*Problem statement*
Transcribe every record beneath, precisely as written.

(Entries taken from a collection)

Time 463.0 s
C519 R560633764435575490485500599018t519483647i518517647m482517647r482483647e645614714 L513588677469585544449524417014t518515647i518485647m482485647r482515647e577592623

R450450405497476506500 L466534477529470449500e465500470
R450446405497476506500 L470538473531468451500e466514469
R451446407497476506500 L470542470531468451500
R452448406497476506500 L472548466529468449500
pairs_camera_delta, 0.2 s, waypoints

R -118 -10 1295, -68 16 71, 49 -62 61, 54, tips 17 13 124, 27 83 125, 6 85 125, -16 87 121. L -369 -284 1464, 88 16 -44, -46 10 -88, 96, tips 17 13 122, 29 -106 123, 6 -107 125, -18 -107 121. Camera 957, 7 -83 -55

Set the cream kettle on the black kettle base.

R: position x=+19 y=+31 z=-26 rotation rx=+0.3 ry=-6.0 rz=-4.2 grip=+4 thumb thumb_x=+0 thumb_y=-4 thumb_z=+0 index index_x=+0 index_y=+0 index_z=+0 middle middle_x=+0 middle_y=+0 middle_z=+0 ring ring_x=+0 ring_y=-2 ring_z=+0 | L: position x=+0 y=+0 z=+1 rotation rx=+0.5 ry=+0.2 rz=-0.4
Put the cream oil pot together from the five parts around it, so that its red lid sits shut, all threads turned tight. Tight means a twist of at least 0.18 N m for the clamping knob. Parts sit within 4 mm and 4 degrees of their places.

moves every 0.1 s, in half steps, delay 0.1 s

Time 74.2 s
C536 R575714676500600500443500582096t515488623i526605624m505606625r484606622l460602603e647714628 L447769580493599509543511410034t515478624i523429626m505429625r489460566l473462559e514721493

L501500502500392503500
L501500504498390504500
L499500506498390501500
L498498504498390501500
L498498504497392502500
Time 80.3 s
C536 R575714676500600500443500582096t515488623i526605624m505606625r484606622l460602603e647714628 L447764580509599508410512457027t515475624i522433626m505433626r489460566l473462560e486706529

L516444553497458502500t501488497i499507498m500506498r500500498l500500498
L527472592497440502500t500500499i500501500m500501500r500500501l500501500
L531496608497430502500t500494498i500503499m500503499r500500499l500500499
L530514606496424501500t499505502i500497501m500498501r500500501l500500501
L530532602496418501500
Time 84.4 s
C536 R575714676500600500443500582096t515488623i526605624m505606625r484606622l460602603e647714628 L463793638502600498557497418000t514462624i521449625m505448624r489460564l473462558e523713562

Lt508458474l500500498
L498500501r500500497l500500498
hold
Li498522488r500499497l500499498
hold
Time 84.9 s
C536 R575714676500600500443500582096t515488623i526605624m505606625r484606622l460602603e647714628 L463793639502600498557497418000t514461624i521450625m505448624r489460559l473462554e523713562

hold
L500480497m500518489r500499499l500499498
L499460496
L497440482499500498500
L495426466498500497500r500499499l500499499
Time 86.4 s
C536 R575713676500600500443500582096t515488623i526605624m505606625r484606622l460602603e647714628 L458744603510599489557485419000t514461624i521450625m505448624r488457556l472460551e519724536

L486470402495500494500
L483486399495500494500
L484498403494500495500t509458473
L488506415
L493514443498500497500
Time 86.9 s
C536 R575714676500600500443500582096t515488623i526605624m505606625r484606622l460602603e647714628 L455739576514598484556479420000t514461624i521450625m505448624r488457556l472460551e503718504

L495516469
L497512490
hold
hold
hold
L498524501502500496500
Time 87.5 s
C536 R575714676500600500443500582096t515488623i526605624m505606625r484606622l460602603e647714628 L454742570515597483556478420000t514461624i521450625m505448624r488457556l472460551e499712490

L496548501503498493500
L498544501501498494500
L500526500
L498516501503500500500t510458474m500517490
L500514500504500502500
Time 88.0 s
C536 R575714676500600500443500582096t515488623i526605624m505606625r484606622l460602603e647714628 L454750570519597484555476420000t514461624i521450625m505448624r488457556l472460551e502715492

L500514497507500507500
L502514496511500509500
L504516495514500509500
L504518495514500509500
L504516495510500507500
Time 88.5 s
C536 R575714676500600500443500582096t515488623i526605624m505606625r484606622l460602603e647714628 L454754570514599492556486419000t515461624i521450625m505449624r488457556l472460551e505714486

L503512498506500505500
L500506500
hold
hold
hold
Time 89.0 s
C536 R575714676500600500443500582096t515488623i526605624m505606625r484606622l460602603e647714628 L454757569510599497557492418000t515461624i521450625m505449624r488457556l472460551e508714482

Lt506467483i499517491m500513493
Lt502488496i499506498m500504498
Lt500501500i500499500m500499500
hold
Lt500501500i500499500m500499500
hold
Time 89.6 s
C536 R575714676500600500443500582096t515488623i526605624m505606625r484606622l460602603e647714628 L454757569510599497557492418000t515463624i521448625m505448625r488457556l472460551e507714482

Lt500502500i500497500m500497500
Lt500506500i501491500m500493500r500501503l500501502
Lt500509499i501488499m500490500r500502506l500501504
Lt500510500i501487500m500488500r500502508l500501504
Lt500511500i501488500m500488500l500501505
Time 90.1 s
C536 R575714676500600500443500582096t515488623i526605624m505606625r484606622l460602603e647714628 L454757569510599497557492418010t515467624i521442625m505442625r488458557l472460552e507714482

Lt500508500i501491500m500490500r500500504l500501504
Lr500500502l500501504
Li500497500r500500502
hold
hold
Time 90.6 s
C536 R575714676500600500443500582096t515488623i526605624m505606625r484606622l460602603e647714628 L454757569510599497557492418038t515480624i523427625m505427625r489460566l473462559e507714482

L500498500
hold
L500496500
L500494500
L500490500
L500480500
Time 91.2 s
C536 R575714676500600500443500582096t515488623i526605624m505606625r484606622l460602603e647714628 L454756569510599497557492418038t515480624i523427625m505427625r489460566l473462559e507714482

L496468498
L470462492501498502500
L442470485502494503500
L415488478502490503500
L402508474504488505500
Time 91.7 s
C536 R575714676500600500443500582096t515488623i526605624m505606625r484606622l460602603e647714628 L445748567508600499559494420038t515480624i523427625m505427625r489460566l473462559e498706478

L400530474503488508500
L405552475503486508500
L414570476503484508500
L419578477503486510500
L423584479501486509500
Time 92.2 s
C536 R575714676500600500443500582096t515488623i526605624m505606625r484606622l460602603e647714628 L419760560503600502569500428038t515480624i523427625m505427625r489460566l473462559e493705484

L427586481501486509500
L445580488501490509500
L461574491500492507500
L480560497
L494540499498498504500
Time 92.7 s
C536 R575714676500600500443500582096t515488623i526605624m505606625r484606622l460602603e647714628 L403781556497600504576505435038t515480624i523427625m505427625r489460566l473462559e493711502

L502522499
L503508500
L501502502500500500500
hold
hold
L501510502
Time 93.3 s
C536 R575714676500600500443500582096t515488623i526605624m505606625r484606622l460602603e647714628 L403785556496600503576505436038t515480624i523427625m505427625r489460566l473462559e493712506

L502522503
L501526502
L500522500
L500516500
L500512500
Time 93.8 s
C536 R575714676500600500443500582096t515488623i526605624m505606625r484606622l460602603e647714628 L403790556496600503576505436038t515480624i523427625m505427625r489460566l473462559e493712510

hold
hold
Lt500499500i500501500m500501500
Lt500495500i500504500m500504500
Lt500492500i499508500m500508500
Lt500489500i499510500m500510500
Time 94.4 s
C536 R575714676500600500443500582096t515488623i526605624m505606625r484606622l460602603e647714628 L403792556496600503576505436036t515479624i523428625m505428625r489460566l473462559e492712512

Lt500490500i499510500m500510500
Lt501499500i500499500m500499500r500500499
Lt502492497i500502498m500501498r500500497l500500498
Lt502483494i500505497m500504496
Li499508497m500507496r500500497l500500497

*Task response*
Time 463.0 s
C519 R560633764435575490485500599018t519483647i518517647m482517647r482483647e645614714 L513588677469585544449524417014t518515647i518485647m482485647r482515647e577592623

R450450405497476506500 L466534477529470449500e465500470
R450446405497476506500 L470538473531468451500e466514469
R451446407497476506500 L470542470531468451500
R452448406497476506500 L472548466529468449500
pairs_camera_delta, 0.2 s, waypoints

R -118 -10 1295, -68 16 71, 49 -62 61, 54, tips 17 13 124, 27 83 125, 6 85 125, -16 87 121. L -369 -284 1464, 88 16 -44, -46 10 -88, 96, tips 17 13 122, 29 -106 123, 6 -107 125, -18 -107 121. Camera 957, 7 -83 -55

Set the cream kettle on the black kettle base.

R: position x=+19 y=+31 z=-26 rotation rx=+0.3 ry=-6.0 rz=-4.2 grip=+4 thumb thumb_x=+0 thumb_y=-4 thumb_z=+0 index index_x=+0 index_y=+0 index_z=+0 middle middle_x=+0 middle_y=+0 middle_z=+0 ring ring_x=+0 ring_y=-2 ring_z=+0 | L: position x=+0 y=+0 z=+1 rotation rx=+0.5 ry=+0.2 rz=-0.4
Put the cream oil pot together from the five parts around it, so that its red lid sits shut, all threads turned tight. Tight means a twist of at least 0.18 N m for the clamping knob. Parts sit within 4 mm and 4 degrees of their places.

moves every 0.1 s, in half steps, delay 0.1 s

Time 74.2 s
C536 R575714676500600500443500582096t515488623i526605624m505606625r484606622l460602603e647714628 L447769580493599509543511410034t515478624i523429626m505429625r489460566l473462559e514721493

L501500502500392503500
L501500504498390504500
L499500506498390501500
L498498504498390501500
L498498504497392502500
Time 80.3 s
C536 R575714676500600500443500582096t515488623i526605624m505606625r484606622l460602603e647714628 L447764580509599508410512457027t515475624i522433626m505433626r489460566l473462560e486706529

L516444553497458502500t501488497i499507498m500506498r500500498l500500498
L527472592497440502500t500500499i500501500m500501500r500500501l500501500
L531496608497430502500t500494498i500503499m500503499r500500499l500500499
L530514606496424501500t499505502i500497501m500498501r500500501l500500501
L530532602496418501500
Time 84.4 s
C536 R575714676500600500443500582096t515488623i526605624m505606625r484606622l460602603e647714628 L463793638502600498557497418000t514462624i521449625m505448624r489460564l473462558e523713562

Lt508458474l500500498
L498500501r500500497l500500498
hold
Li498522488r500499497l500499498
hold
Time 84.9 s
C536 R575714676500600500443500582096t515488623i526605624m505606625r484606622l460602603e647714628 L463793639502600498557497418000t514461624i521450625m505448624r489460559l473462554e523713562

hold
L500480497m500518489r500499499l500499498
L499460496
L497440482499500498500
L495426466498500497500r500499499l500499499
Time 86.4 s
C536 R575713676500600500443500582096t515488623i526605624m505606625r484606622l460602603e647714628 L458744603510599489557485419000t514461624i521450625m505448624r488457556l472460551e519724536

L486470402495500494500
L483486399495500494500
L484498403494500495500t509458473
L488506415
L493514443498500497500
Time 86.9 s
C536 R575714676500600500443500582096t515488623i526605624m505606625r484606622l460602603e647714628 L455739576514598484556479420000t514461624i521450625m505448624r488457556l472460551e503718504

L495516469
L497512490
hold
hold
hold
L498524501502500496500
Time 87.5 s
C536 R575714676500600500443500582096t515488623i526605624m505606625r484606622l460602603e647714628 L454742570515597483556478420000t514461624i521450625m505448624r488457556l472460551e499712490

L496548501503498493500
L498544501501498494500
L500526500
L498516501503500500500t510458474m500517490
L500514500504500502500
Time 88.0 s
C536 R575714676500600500443500582096t515488623i526605624m505606625r484606622l460602603e647714628 L454750570519597484555476420000t514461624i521450625m505448624r488457556l472460551e502715492

L500514497507500507500
L502514496511500509500
L504516495514500509500
L504518495514500509500
L504516495510500507500
Time 88.5 s
C536 R575714676500600500443500582096t515488623i526605624m505606625r484606622l460602603e647714628 L454754570514599492556486419000t515461624i521450625m505449624r488457556l472460551e505714486

L503512498506500505500
L500506500
hold
hold
hold
Time 89.0 s
C536 R575714676500600500443500582096t515488623i526605624m505606625r484606622l460602603e647714628 L454757569510599497557492418000t515461624i521450625m505449624r488457556l472460551e508714482

Lt506467483i499517491m500513493
Lt502488496i499506498m500504498
Lt500501500i500499500m500499500
hold
Lt500501500i500499500m500499500
hold
Time 89.6 s
C536 R575714676500600500443500582096t515488623i526605624m505606625r484606622l460602603e647714628 L454757569510599497557492418000t515463624i521448625m505448625r488457556l472460551e507714482

Lt500502500i500497500m500497500
Lt500506500i501491500m500493500r500501503l500501502
Lt500509499i501488499m500490500r500502506l500501504
Lt500510500i501487500m500488500r500502508l500501504
Lt500511500i501488500m500488500l500501505
Time 90.1 s
C536 R575714676500600500443500582096t515488623i526605624m505606625r484606622l460602603e647714628 L454757569510599497557492418010t515467624i521442625m505442625r488458557l472460552e507714482

Lt500508500i501491500m500490500r500500504l500501504
Lr500500502l500501504
Li500497500r500500502
hold
hold
Time 90.6 s
C536 R575714676500600500443500582096t515488623i526605624m505606625r484606622l460602603e647714628 L454757569510599497557492418038t515480624i523427625m505427625r489460566l473462559e507714482

L500498500
hold
L500496500
L500494500
L500490500
L500480500
Time 91.2 s
C536 R575714676500600500443500582096t515488623i526605624m505606625r484606622l460602603e647714628 L454756569510599497557492418038t515480624i523427625m505427625r489460566l473462559e507714482

L496468498
L470462492501498502500
L442470485502494503500
L415488478502490503500
L402508474504488505500
Time 91.7 s
C536 R575714676500600500443500582096t515488623i526605624m505606625r484606622l460602603e647714628 L445748567508600499559494420038t515480624i523427625m505427625r489460566l473462559e498706478

L400530474503488508500
L405552475503486508500
L414570476503484508500
L419578477503486510500
L423584479501486509500
Time 92.2 s
C536 R575714676500600500443500582096t515488623i526605624m505606625r484606622l460602603e647714628 L419760560503600502569500428038t515480624i523427625m505427625r489460566l473462559e493705484

L427586481501486509500
L445580488501490509500
L461574491500492507500
L480560497
L494540499498498504500
Time 92.7 s
C536 R575714676500600500443500582096t515488623i526605624m505606625r484606622l460602603e647714628 L403781556497600504576505435038t515480624i523427625m505427625r489460566l473462559e493711502

L502522499
L503508500
L501502502500500500500
hold
hold
L501510502
Time 93.3 s
C536 R575714676500600500443500582096t515488623i526605624m505606625r484606622l460602603e647714628 L403785556496600503576505436038t515480624i523427625m505427625r489460566l473462559e493712506

L502522503
L501526502
L500522500
L500516500
L500512500
Time 93.8 s
C536 R575714676500600500443500582096t515488623i526605624m505606625r484606622l460602603e647714628 L403790556496600503576505436038t515480624i523427625m505427625r489460566l473462559e493712510

hold
hold
Lt500499500i500501500m500501500
Lt500495500i500504500m500504500
Lt500492500i499508500m500508500
Lt500489500i499510500m500510500
Time 94.4 s
C536 R575714676500600500443500582096t515488623i526605624m505606625r484606622l460602603e647714628 L403792556496600503576505436036t515479624i523428625m505428625r489460566l473462559e492712512

Lt500490500i499510500m500510500
Lt501499500i500499500m500499500r500500499
Lt502492497i500502498m500501498r500500497l500500498
Lt502483494i500505497m500504496
Li499508497m500507496r500500497l500500497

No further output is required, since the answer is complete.